Отец дон Карлоса умер некоторое время спустя и оставил своему сыну большое наследство и без долгов. Богатство дало ему возможность удовлетворять свою склонность к роскоши. Развлечения, какие он изобрел, чтобы мне угодить, льстили моему тщеславию, обнаруживали его любовь ко мне и увеличивали мою. Дон Карлос часто падал к ногам моих родителей, заклиная их не откладывать далее его счастья и отдать ему дочь. А между тем продолжал свое расточительство и свои ухаживания. Мой отец, опасаясь, как бы его богатство от этого совершенно не истощилось, решился обвенчать меня с ним. Он обнадежил дон Карлоса, что тот скоро станет его зятем, а дон Карлос, чтобы выказать мне свою необычайную радость и уверить, что любит меня больше своей жизни, если бы я не была в этом уверена, дал для меня бал, на который был зван весь город.
К его и моему несчастью, на этот бал явился один неаполитанский граф,[291] по важным делам приехавший в Испанию. Он нашел меня столь прекрасной, что влюбился в меня и просил моей руки у моего отца, прежде узнав о его положении в Валенсийском королевстве. Мой отец позволил себя ослепить богатству и знатности этого чужестранца; он обещал ему все, что тот просил, и в тот же день объявил дон Карлосу, чтобы он более не добивался его дочери, и запретил мне принимать его у себя и приказал мне в то же время считать итальянского графа человеком, который должен стать моим мужем по возвращении из поездки в Мадрид.
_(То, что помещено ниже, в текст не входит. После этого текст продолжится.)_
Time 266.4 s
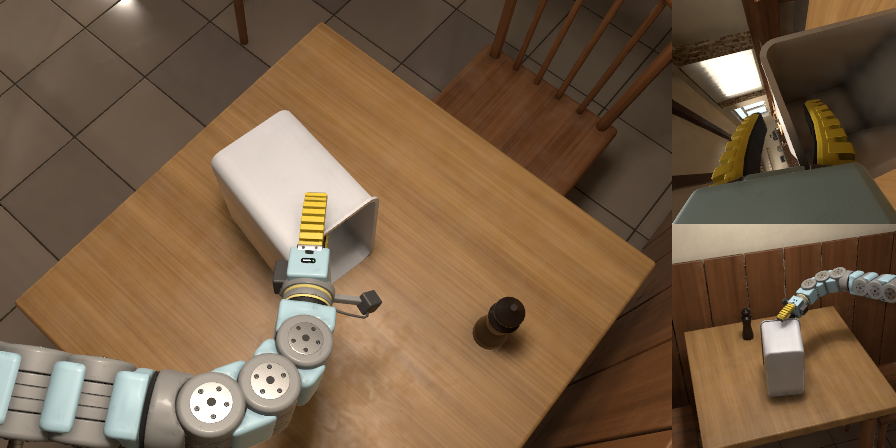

Я скрыла мое огорчение перед отцом, но, когда я осталась одна, дон Карлос предстал в моей памяти как самый достойный любви человек. Я раздумывала над всем тем, что было в итальянском графе неприятного, и стала его ужасно ненавидеть и почувствовала, что люблю дон Карлоса более, нежели думала, что люблю его, и что мне одинаково невозможно жить без него, как и быть счастливой с его соперником. Я искала утешения в слезах, но это было слабое средство против такого горя, как мое. В это время дон Карлос вошел в мою комнату, не спросив разрешения, как обычно. Он нашел меня в слезах и не мог удержаться сам, хотя и намеревался скрыть от меня то, что было у него на душе, пока не узнает истинных моих чувств. Он бросился к моим ногам и взял меня за руки, которые омочил своими слезами.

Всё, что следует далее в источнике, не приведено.